Review: When I Grow Up, I Want to Be…A Firefighter!

The second book we went through for this homeschool review process was When I Grow Up, I Want to be a Firefighter, part of the Wanna Be series by The Old Schoolhouse Magazine. 

This book is designed to be used by kids ages 4-10, but, because I learned at least as much about firefighters as my daughter did, I think they should change the age range to 4-36.  Again, I had a bit of a sinking feeling as I opened another e-book, and yet again, I was pleasantly surprised.  If nothing else, this process just may make an e-book believer out of me! 

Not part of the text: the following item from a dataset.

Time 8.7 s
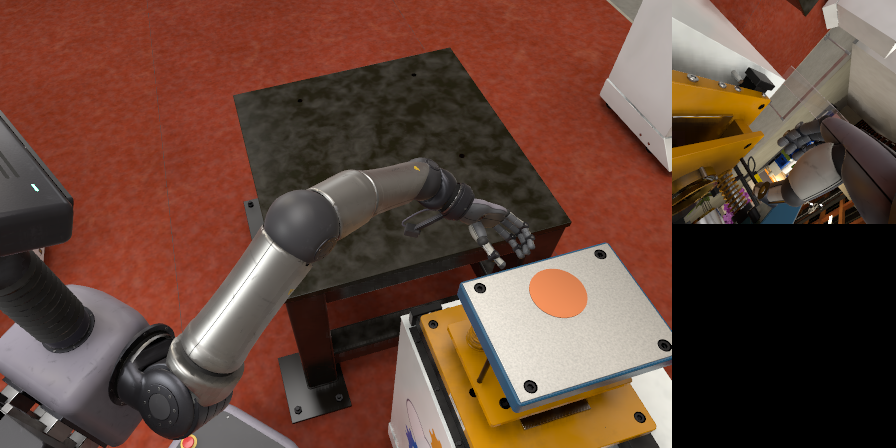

This book wasn’t quite as clearly organized as I hoped it would be, especially since I didn’t copy off the whole thing and kept skipping around among pages trying to find the information I was looking for.  At first, I wasn’t sure if I was supposed to follow the book cover to cover or if I was to organize my own way to teach the book.  I ended up starting at the beginning by exploring the history of firefighting, firefighting equipment, and reading about the life of a firefighter and then skipping around to the sections that interested us.  The history section was fascinating for my daughter who is, like most young children, enamored with firefighters, especially since she has a good friend whose dad is a fireman.   Sometimes we got a little lost in all of the terminology, though.  I am certainly not a fan of dumbing writing down for my kids (since I was in graduate school when I was pregnant with my daughter, she listened to me read everything from Virginia Woolf to Lady Mary Wroth).  Honestly, though, she didn’t care for learning about friction loss or what it means to be on probationary status or the importance of building codes.  She is just six, though, and those terms might be more interesting to her as she gets older.  She was definitely intrigued as she learned about the history of firehouse dogs, though!

We enjoyed many of the suggested activities in this book as well.  It was fun for Amelie to think and write about things she could do now to help her be strong like a firefighter (eat well, exercise, etc.), and it was also a fun memory and writing exercise to have her write about what she would do if she were a fire fighter and had just received a call that a fire had broken out.  Also, the one firefighter we know should be expecting to receive a thank you note soon for the brave work he does.   

I wasn’t as impressed with the Science section on robots, although I think that she might enjoy those activities more as she gets older, but she did enjoy reading the graphs and discovering which months had the most fires, the least fires, and the number of fires for the whole year.  There was a very long section of copywork at the end, and while we worked through a few of these, Amelie is submerged right now in learning cursive, so I didn’t discourage her from practicing her individual cursive letters rather than the copywork sentences. 

I especially enjoyed the physical activities that were suggested at the end of the book.  As a homeschooler, I find it hard to incorporate specific “PE” type activities in our schooling.  We play outside and we go on walks, but I think that she sometimes misses the organized games from her physical education classes.  Who could resist, though, a game of “Stop, Drop, and Roll” or “Put the Fire Out”?  We couldn’t, and even my 2-year-old got involved in the activities. 

This is a book that we had fun with as a whole family, and while I didn’t like all of the suggested activities in the book, there were plenty of educational, fun options to keep us occupied as we learned about these brave men and women who keep us safe!